Diante das disposições, cabe a discussão a respeito da compatibilidade ou incompatibilidade da vigência de ambas funções, parte acusadora e custus legis, impostas ao Parquet.
O Ministério Público, como parte acusadora exerce efetivamente sua função, como custus legis, o órgão esta deixando de cumpri-la. Então, não há necessidade de atribuir mais essa função fiscalizadora ao Parquet, tendo em vista sua dificuldade de cumprimento e quando cumprida apresenta déficits na realização. A cada momento se vislumbram mais obstáculos no exercício das atribuições ministeriais com imparcialidade.
O que se vem tentando demonstrar é que a garantia da defesa da ordem jurídica e a promoção da ação penal dão prerrogativas ao Ministério Público e que mal utilizadas no curso do processo desdobram-se na disparidade de armas para com a defesa. Aceitando a natureza de parte da instituição, e intentando sua relevância dentro do sistema acusatório, não se vislumbra necessidade explícita do desempenho da função fiscalizadora.
Todos os sujeitos devem zelar pelo processo para manter a regularidade da aplicação das leis, pois as partes possuem suas diversas teses, porém todas as teses tem respaldo legal e/ou jurisprudencial e/ou doutrinário, baseadas nas fontes de dizer o direito.

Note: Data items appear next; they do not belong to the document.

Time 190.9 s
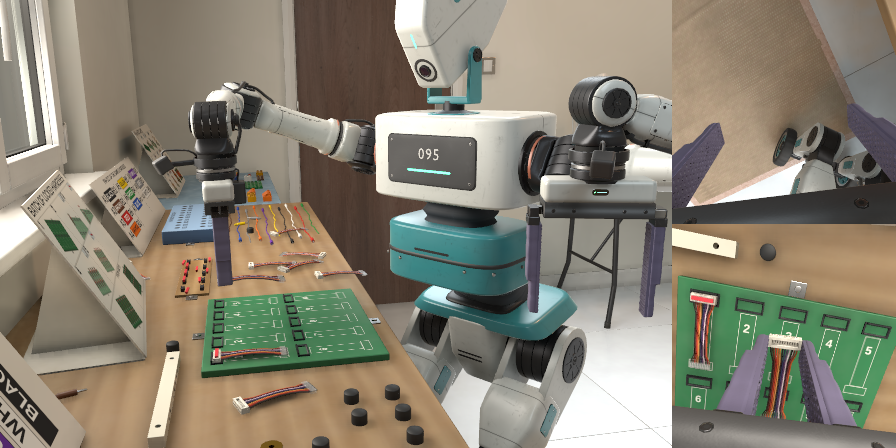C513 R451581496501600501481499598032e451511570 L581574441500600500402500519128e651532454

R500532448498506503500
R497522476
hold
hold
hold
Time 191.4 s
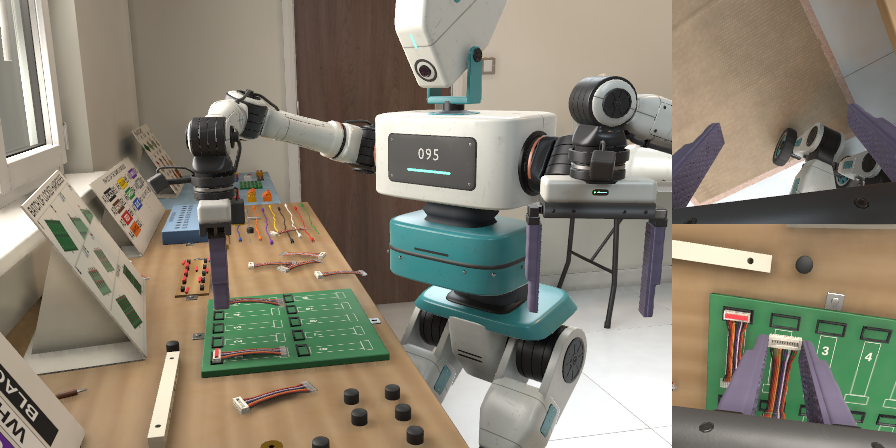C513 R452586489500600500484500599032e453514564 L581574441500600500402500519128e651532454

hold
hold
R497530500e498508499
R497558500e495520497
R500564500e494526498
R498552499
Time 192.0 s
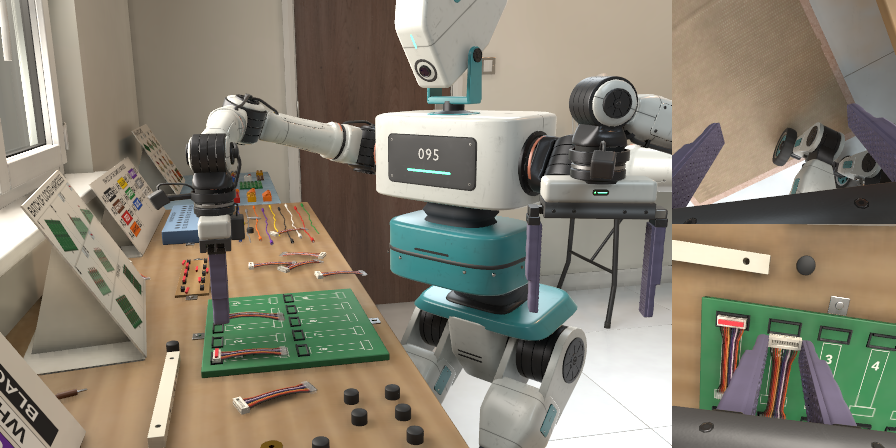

Desse modo, cabe ao constituinte reconhecer a natureza de parte acusadora do Ministério Público, e transferir a outro sujeito imparcial o direito e o dever de fiscalizar a lei.
A duplicidade nos papéis do Ministério Público como demonstrado anteriormente, acaba por fundamentar a disparidade de armas no processo. O que está sendo debatido, não é a magnitude do órgão ou a importância que a instituição tem para o ordenamento jurídico; mas sim, a indagação do motivo pelo qual são atribuídas ambas as funções, de parte acusadora e custus legis, a um mesmo órgão, se visivelmente não há – e dificultosamente há – possibilidade de exercê-las com imparcialidade.
É de suma importância a participação do Ministério Público no processo penal, pois devido à introdução de uma parte acusadora no processo, é que se pode falar no acusado como sujeito de direitos e não mais como mero objeto do processo penal. Jazendo num sistema acusatório é preceito máximo retirar do julgador a função de acusar. No entanto, não cabe confundir as atribuições dadas ao órgão.
Há necessidade de uma parte acusadora no processo penal, justamente essa é a intenção da introdução de um sistema acusatório, a dualidade de partes. O Ministério Público, como demonstrado, cumpre efetivamente sua função como parte acusadora, contudo, assume prerrogativas que lhes são atribuídas pelo caráter de fiscal da lei. Eis a desordem no acumulo de funções, visualiza-se o déficit na execução do papel do Parquet como fiscal da lei, no entanto, percebe-se que o órgão utiliza benefícios de tal atribuição para fortalecer os argumentos acusatórios, v.g, seu lugar na sala de audiência.
O Ministério Público é parte no processo penal, quando o órgão defende sua tese, ele assume materialmente seu interesse no processo, e se ele possui interesse é porque é parcial, e assim deve ser. A atuação do Ministério Público tanto como parte acusadora, como fiscal da lei, suas prerrogativas e vedações, são consentidas por lei. Então, deve ser assumido o caráter de parte pela instituição através da legislação, pois se o Ministério Público é parte no processo, ele tem interesse, portanto incompatível se torna a fiscalização na execução da lei, no qual não é visível a demonstração da sua imparcialidade.
Todos os sujeitos processuais zelam pelo cumprimento da lei, portanto como há, em regra, uma diferença de interesses entre acusação e acusado, o juiz deve garantir o devido processo legal. No atual ordenamento jurídico o juiz recebe a função de garantidor do cumprimento da lei, então não há necessidade de além do sujeito processual, que por sua vez recebe o caráter da imparcialidade, a parte acusadora do processo também assumir a função de guardião da lei.
Deste modo, já é tempo para legislação se adequar a mudança do sistema penal, para assim materializar os fundamentos e garantias que embasam a sociedade brasileira, adotados pelo regime Democrático de Direitos.